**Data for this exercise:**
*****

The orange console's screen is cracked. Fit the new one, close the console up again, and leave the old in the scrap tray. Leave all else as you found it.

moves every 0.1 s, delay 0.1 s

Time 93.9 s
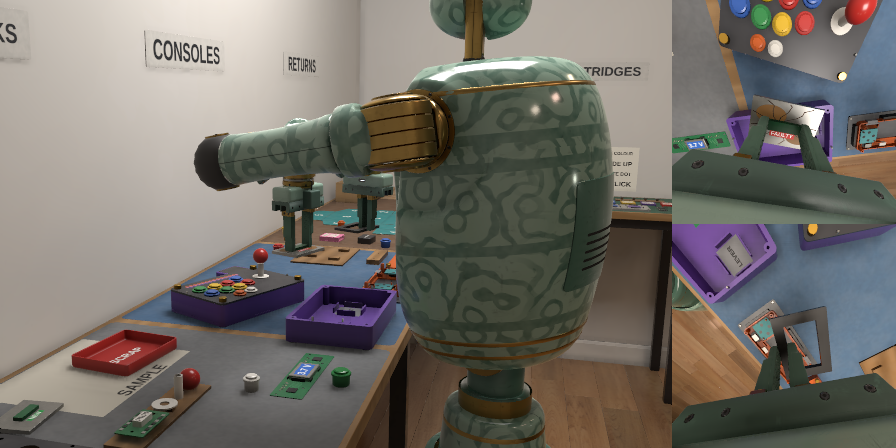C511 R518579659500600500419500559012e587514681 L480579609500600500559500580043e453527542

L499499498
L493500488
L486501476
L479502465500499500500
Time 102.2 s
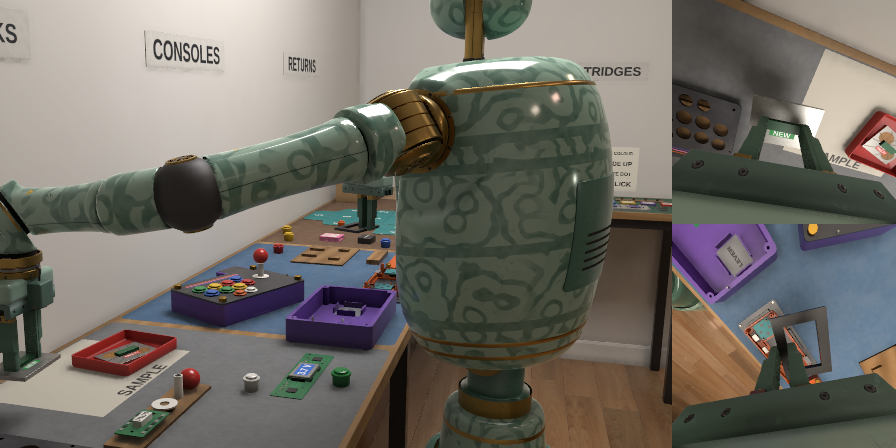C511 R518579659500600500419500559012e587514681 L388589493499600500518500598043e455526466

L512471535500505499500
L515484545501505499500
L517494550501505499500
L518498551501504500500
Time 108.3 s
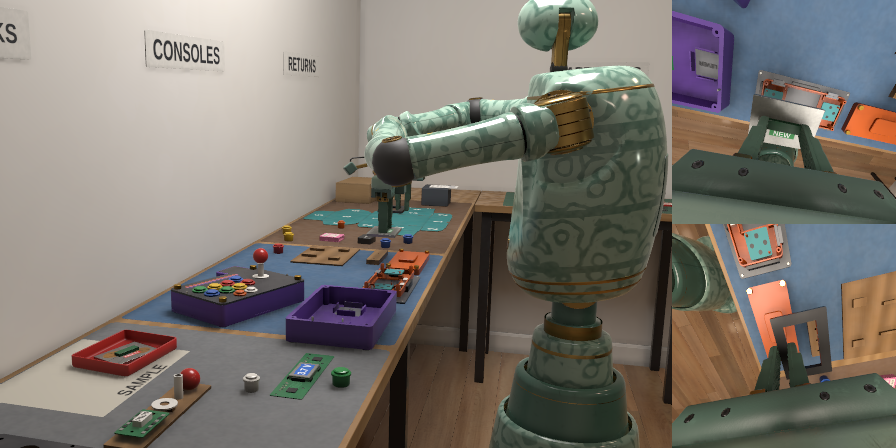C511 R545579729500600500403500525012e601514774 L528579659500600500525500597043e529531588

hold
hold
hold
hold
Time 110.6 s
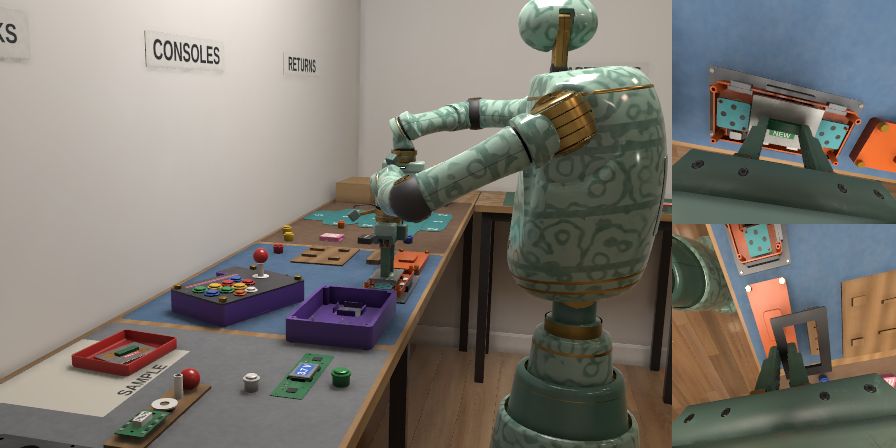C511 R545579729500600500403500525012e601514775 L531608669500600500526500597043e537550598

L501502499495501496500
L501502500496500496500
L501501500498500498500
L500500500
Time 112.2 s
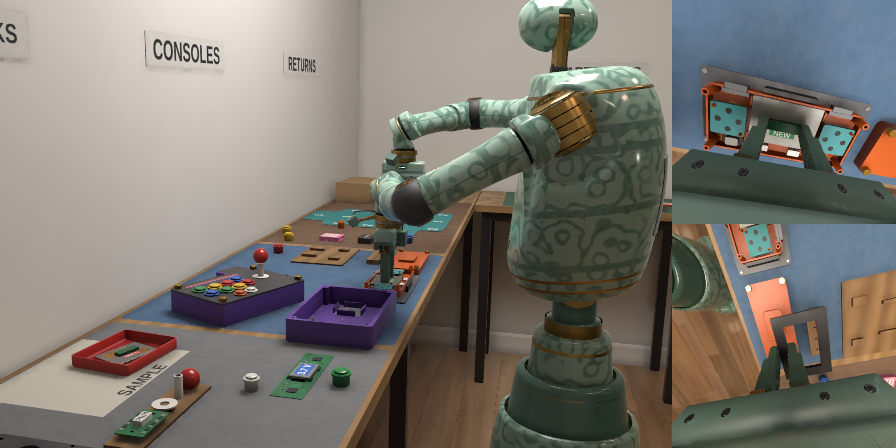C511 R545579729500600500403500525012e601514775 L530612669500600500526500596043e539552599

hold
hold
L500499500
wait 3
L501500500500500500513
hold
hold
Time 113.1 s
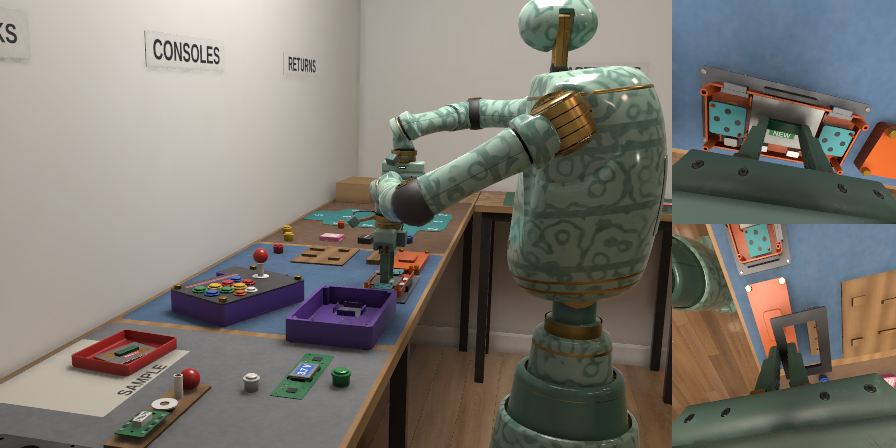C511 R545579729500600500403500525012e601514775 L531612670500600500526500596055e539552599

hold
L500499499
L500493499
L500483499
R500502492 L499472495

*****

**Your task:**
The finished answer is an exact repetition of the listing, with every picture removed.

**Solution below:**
The orange console's screen is cracked. Fit the new one, close the console up again, and leave the old in the scrap tray. Leave all else as you found it.

moves every 0.1 s, delay 0.1 s

Time 93.9 s
C511 R518579659500600500419500559012e587514681 L480579609500600500559500580043e453527542

L499499498
L493500488
L486501476
L479502465500499500500
Time 102.2 s
C511 R518579659500600500419500559012e587514681 L388589493499600500518500598043e455526466

L512471535500505499500
L515484545501505499500
L517494550501505499500
L518498551501504500500
Time 108.3 s
C511 R545579729500600500403500525012e601514774 L528579659500600500525500597043e529531588

hold
hold
hold
hold
Time 110.6 s
C511 R545579729500600500403500525012e601514775 L531608669500600500526500597043e537550598

L501502499495501496500
L501502500496500496500
L501501500498500498500
L500500500
Time 112.2 s
C511 R545579729500600500403500525012e601514775 L530612669500600500526500596043e539552599

hold
hold
L500499500
wait 3
L501500500500500500513
hold
hold
Time 113.1 s
C511 R545579729500600500403500525012e601514775 L531612670500600500526500596055e539552599

hold
L500499499
L500493499
L500483499
R500502492 L499472495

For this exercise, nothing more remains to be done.